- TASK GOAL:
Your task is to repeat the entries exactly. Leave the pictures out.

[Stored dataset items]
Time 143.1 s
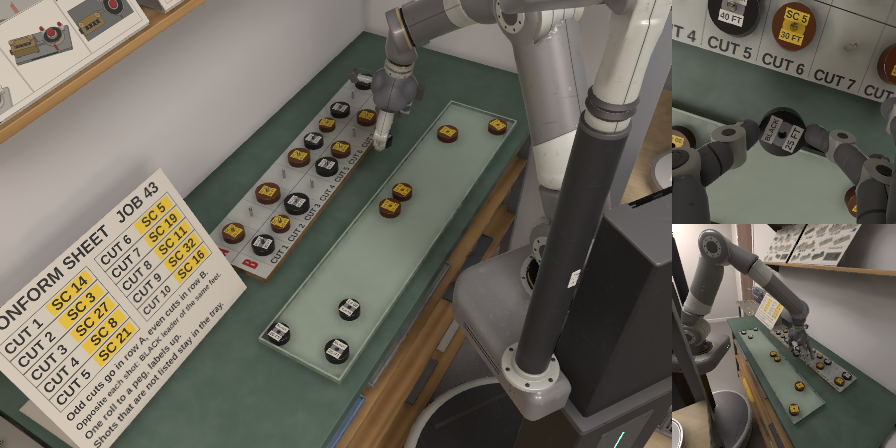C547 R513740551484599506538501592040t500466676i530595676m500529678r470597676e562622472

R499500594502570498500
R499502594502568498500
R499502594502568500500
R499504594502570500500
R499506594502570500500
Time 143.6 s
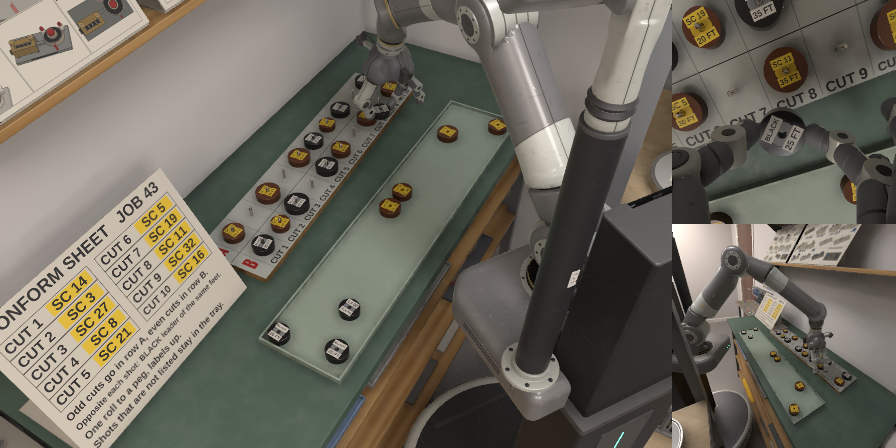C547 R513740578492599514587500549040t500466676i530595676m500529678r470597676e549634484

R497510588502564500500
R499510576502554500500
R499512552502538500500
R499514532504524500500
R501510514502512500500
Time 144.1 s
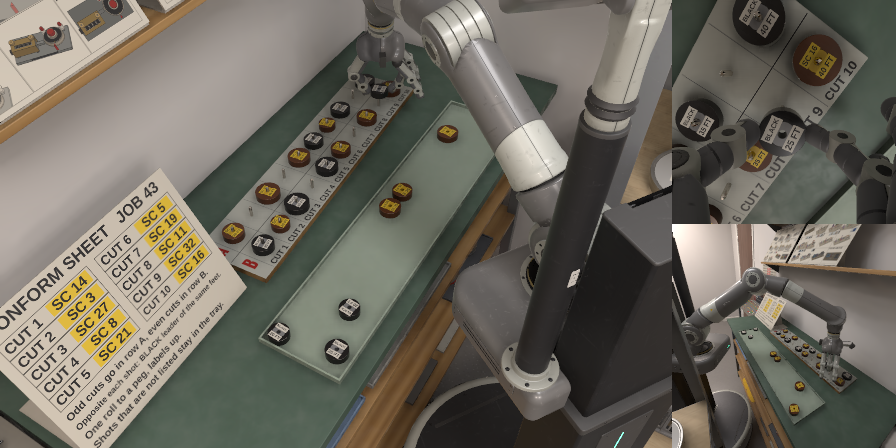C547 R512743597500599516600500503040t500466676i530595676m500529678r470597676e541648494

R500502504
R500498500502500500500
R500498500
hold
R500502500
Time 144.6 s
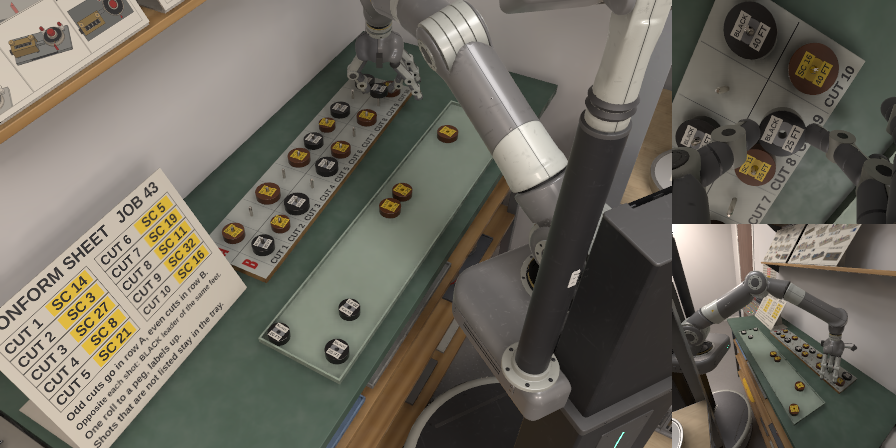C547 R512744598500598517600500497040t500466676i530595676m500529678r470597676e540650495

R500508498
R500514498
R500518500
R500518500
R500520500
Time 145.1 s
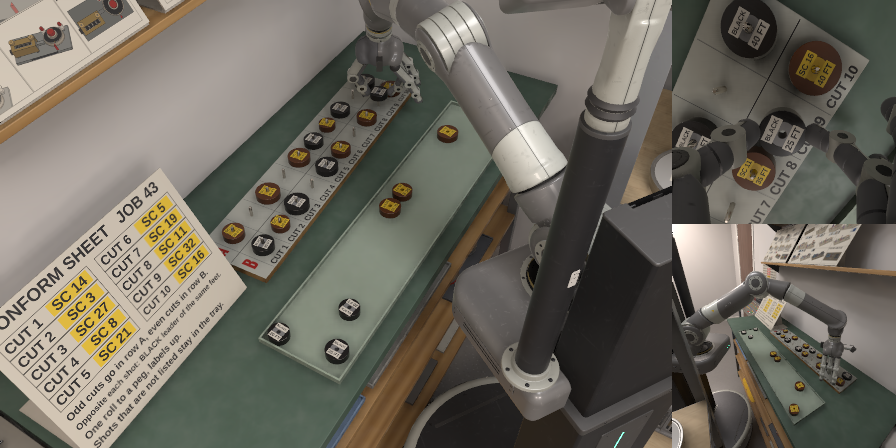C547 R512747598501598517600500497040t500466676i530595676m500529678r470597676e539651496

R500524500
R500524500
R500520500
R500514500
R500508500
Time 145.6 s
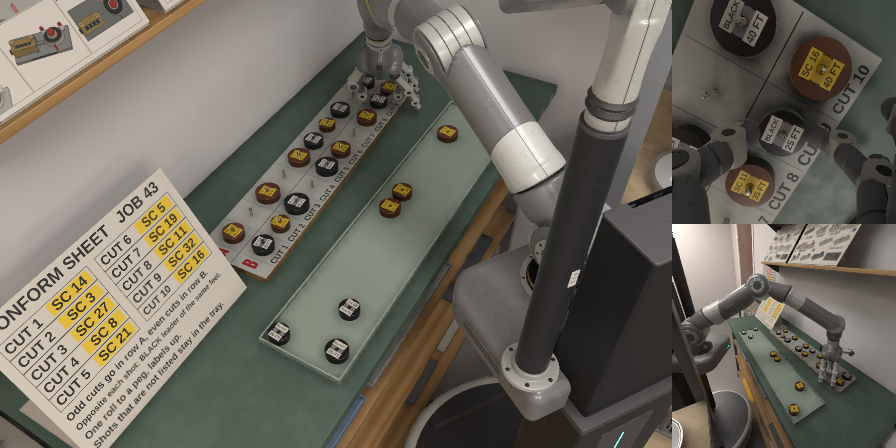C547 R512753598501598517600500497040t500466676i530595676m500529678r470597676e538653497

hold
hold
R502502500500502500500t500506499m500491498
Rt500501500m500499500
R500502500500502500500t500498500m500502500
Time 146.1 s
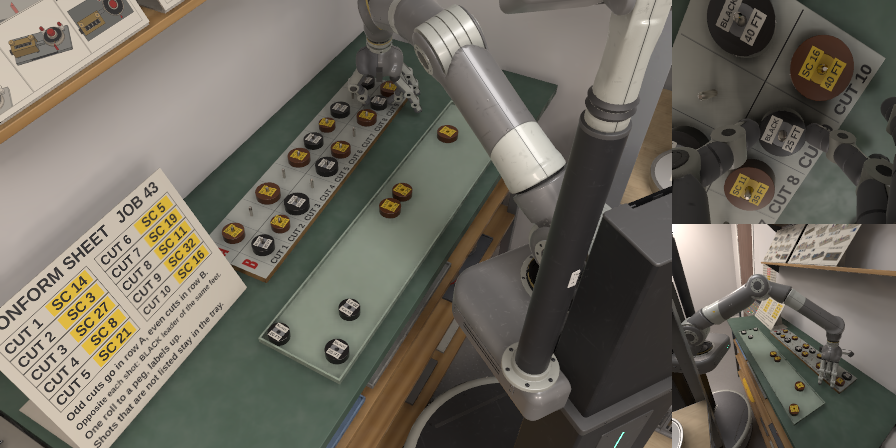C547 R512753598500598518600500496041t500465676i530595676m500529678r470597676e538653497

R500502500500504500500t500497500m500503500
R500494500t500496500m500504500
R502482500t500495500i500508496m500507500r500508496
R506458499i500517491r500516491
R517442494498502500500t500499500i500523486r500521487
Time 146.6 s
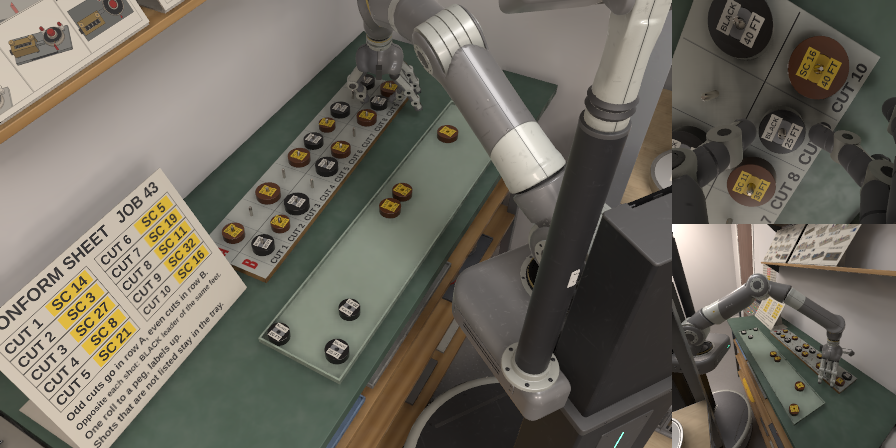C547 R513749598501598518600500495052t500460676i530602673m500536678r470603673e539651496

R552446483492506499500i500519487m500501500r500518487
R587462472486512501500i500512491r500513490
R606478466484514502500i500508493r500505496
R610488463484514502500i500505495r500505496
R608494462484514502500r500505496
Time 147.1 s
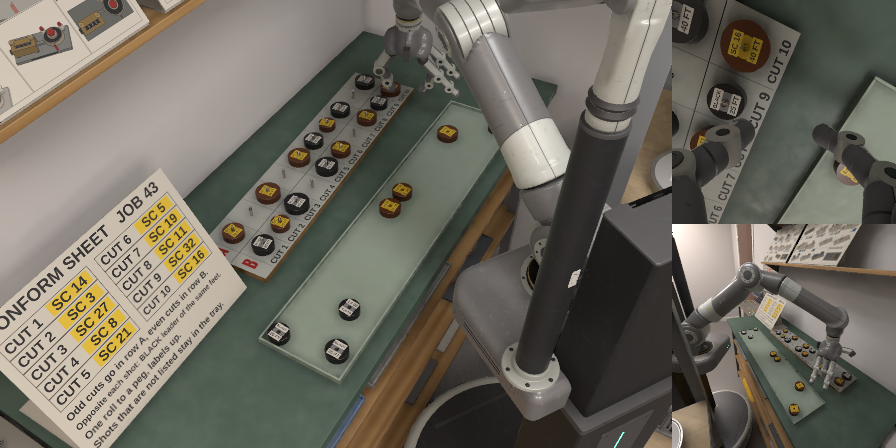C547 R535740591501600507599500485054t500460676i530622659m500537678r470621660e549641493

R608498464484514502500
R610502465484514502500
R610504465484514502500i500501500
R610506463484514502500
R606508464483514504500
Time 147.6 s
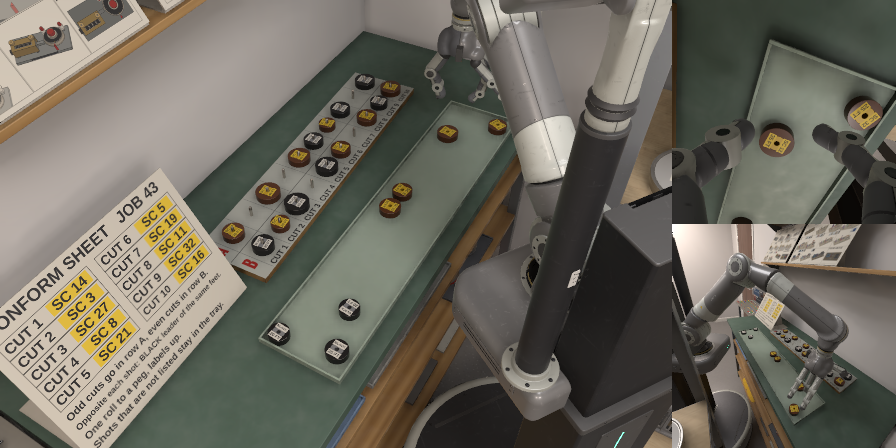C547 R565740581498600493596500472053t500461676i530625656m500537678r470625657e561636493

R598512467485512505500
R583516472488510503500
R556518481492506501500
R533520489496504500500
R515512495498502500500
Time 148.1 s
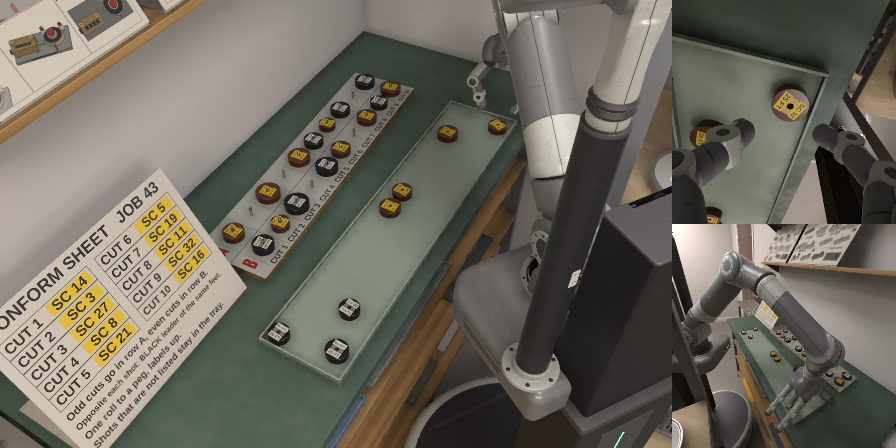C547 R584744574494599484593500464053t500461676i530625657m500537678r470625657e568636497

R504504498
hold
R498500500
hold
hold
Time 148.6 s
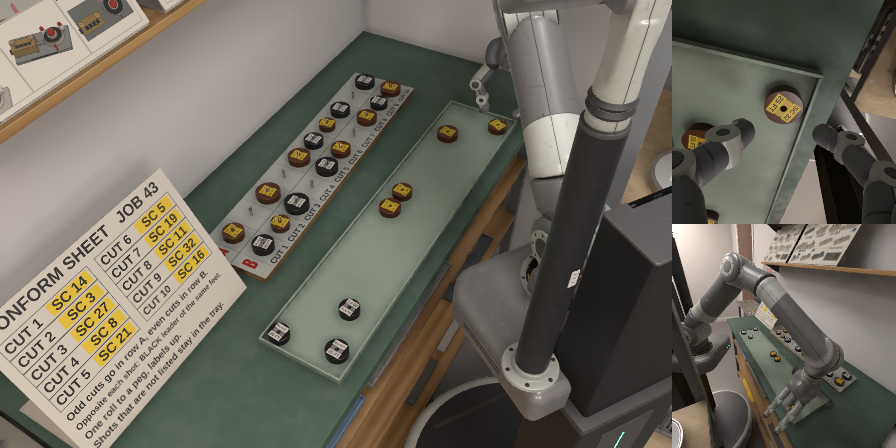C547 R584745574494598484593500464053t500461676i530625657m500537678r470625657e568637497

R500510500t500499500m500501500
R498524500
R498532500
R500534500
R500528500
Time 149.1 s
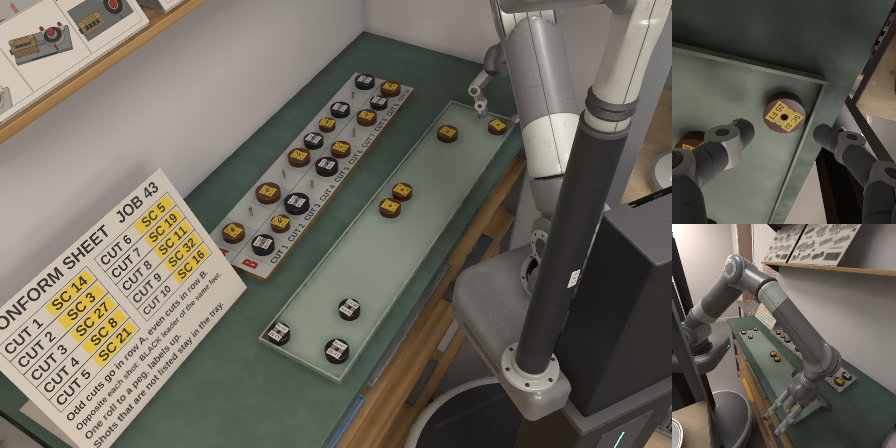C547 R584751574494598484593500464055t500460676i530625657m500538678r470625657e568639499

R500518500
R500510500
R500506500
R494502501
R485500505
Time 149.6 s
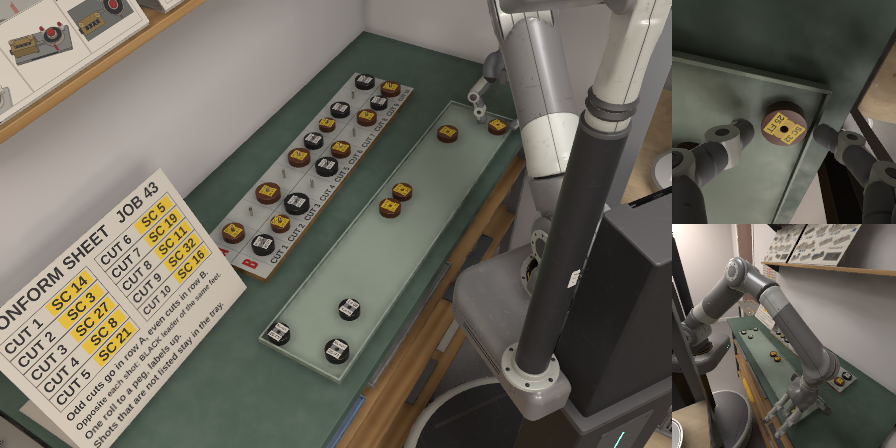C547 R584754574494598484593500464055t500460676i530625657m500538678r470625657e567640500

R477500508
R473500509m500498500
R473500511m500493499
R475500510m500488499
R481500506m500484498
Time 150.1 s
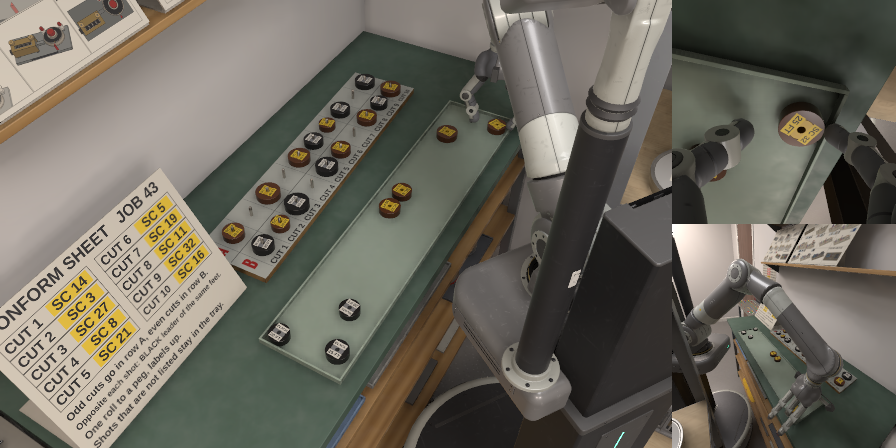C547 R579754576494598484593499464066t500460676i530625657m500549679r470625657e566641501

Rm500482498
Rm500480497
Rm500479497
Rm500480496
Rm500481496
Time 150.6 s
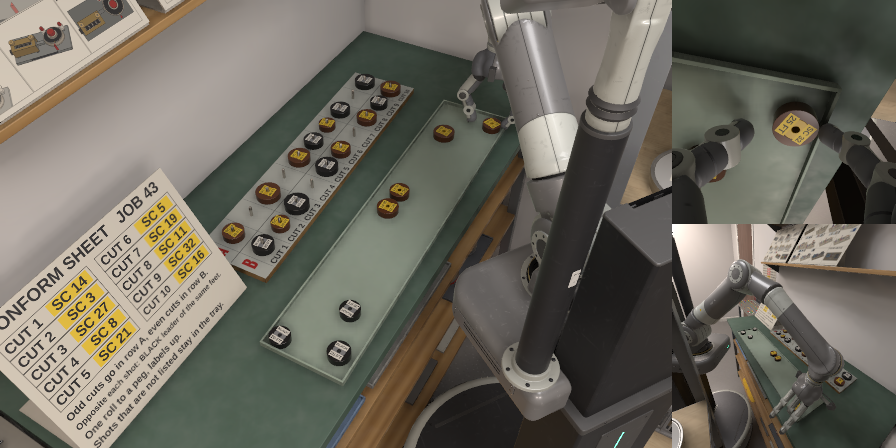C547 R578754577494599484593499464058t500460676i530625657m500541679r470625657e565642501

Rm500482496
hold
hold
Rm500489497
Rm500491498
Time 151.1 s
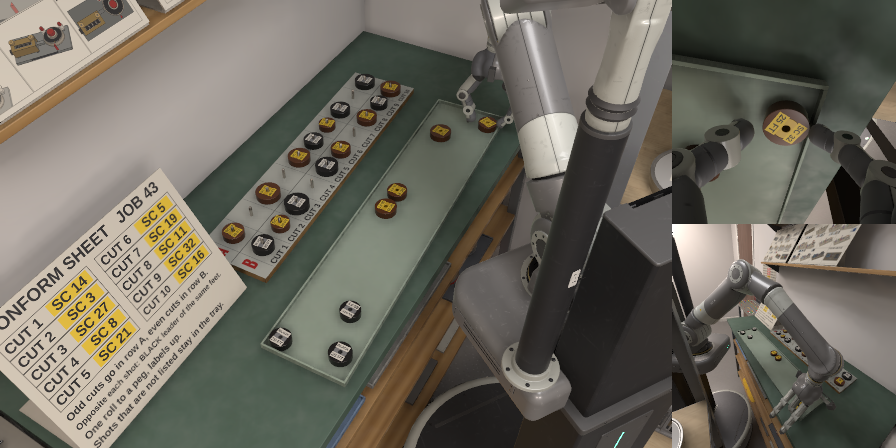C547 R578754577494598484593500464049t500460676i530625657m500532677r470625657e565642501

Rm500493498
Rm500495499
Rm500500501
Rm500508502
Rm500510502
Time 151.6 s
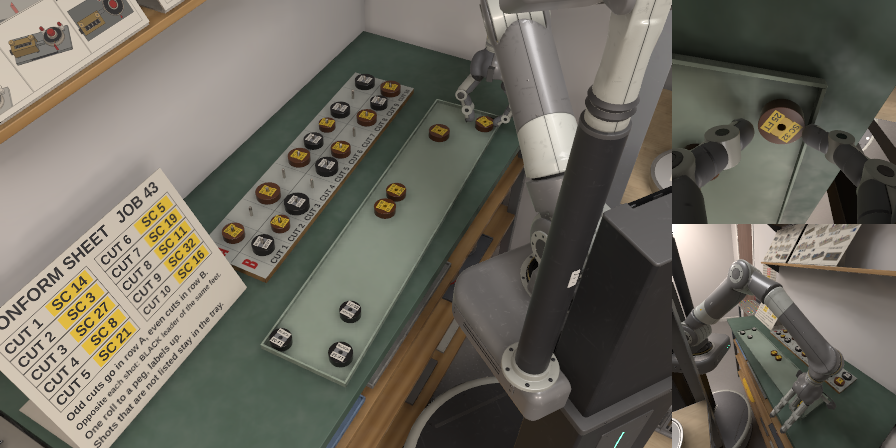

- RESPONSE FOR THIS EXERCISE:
Time 143.1 s
C547 R513740551484599506538501592040t500466676i530595676m500529678r470597676e562622472

R499500594502570498500
R499502594502568498500
R499502594502568500500
R499504594502570500500
R499506594502570500500
Time 143.6 s
C547 R513740578492599514587500549040t500466676i530595676m500529678r470597676e549634484

R497510588502564500500
R499510576502554500500
R499512552502538500500
R499514532504524500500
R501510514502512500500
Time 144.1 s
C547 R512743597500599516600500503040t500466676i530595676m500529678r470597676e541648494

R500502504
R500498500502500500500
R500498500
hold
R500502500
Time 144.6 s
C547 R512744598500598517600500497040t500466676i530595676m500529678r470597676e540650495

R500508498
R500514498
R500518500
R500518500
R500520500
Time 145.1 s
C547 R512747598501598517600500497040t500466676i530595676m500529678r470597676e539651496

R500524500
R500524500
R500520500
R500514500
R500508500
Time 145.6 s
C547 R512753598501598517600500497040t500466676i530595676m500529678r470597676e538653497

hold
hold
R502502500500502500500t500506499m500491498
Rt500501500m500499500
R500502500500502500500t500498500m500502500
Time 146.1 s
C547 R512753598500598518600500496041t500465676i530595676m500529678r470597676e538653497

R500502500500504500500t500497500m500503500
R500494500t500496500m500504500
R502482500t500495500i500508496m500507500r500508496
R506458499i500517491r500516491
R517442494498502500500t500499500i500523486r500521487
Time 146.6 s
C547 R513749598501598518600500495052t500460676i530602673m500536678r470603673e539651496

R552446483492506499500i500519487m500501500r500518487
R587462472486512501500i500512491r500513490
R606478466484514502500i500508493r500505496
R610488463484514502500i500505495r500505496
R608494462484514502500r500505496
Time 147.1 s
C547 R535740591501600507599500485054t500460676i530622659m500537678r470621660e549641493

R608498464484514502500
R610502465484514502500
R610504465484514502500i500501500
R610506463484514502500
R606508464483514504500
Time 147.6 s
C547 R565740581498600493596500472053t500461676i530625656m500537678r470625657e561636493

R598512467485512505500
R583516472488510503500
R556518481492506501500
R533520489496504500500
R515512495498502500500
Time 148.1 s
C547 R584744574494599484593500464053t500461676i530625657m500537678r470625657e568636497

R504504498
hold
R498500500
hold
hold
Time 148.6 s
C547 R584745574494598484593500464053t500461676i530625657m500537678r470625657e568637497

R500510500t500499500m500501500
R498524500
R498532500
R500534500
R500528500
Time 149.1 s
C547 R584751574494598484593500464055t500460676i530625657m500538678r470625657e568639499

R500518500
R500510500
R500506500
R494502501
R485500505
Time 149.6 s
C547 R584754574494598484593500464055t500460676i530625657m500538678r470625657e567640500

R477500508
R473500509m500498500
R473500511m500493499
R475500510m500488499
R481500506m500484498
Time 150.1 s
C547 R579754576494598484593499464066t500460676i530625657m500549679r470625657e566641501

Rm500482498
Rm500480497
Rm500479497
Rm500480496
Rm500481496
Time 150.6 s
C547 R578754577494599484593499464058t500460676i530625657m500541679r470625657e565642501

Rm500482496
hold
hold
Rm500489497
Rm500491498
Time 151.1 s
C547 R578754577494598484593500464049t500460676i530625657m500532677r470625657e565642501

Rm500493498
Rm500495499
Rm500500501
Rm500508502
Rm500510502
Time 151.6 s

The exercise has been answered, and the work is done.